Pedestrian suspension bridge in Vaud, Switzerland

Peak Walk is a pedestrian suspension bridge linking two mountain peaks in the Swiss Alps. It is situated in the Diablerets massif of the Bernese Alps in the canton of Vaud, and connects the peak of Scex Rouge with another peak. On the other peak is the viewpoint of the Glacier 3000 company. Scex Rouge is about 5 m higher than Glacier 3000's viewpoint. Peak Walk is the world's first suspension bridge which connects two mountain peaks.

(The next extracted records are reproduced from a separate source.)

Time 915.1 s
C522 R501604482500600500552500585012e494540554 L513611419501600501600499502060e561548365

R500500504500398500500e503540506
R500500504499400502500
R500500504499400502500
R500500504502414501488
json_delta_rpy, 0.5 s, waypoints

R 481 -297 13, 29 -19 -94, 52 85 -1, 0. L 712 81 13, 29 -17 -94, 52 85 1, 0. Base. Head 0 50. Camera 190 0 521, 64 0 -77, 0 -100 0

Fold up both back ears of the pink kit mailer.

The bridge, which has been built by the firm Seiler AG (Steel and metal constructions) in Bönigen, is 107 m long, 0.8 m wide and 1.2 m high with a 15% slope. It has four pieces of key supporting steel cables with a 120 tonne loading capacity. Peak Walk is anchored by 20 pieces in the rock. It is expected that the current number of summertime visitors of around 50,000 will double as a result of the new bridge. The designers took the extreme conditions into account, with winds of about 200 km/h. Mountains that can be seen from the bridge include Mont Blanc (the Alps' highest point), the Matterhorn, Mönch, Jungfrau and Eiger, and the bridge has a partial glass floor that afford views down through it. In addition, the bridge became the world's second highest suspension bridge after the Titlis Cliff Walk, which is 3,000 m above sea level. The thin air at high altitudes and poor weather hampered construction work, and summer storms delayed the transportation of construction materials.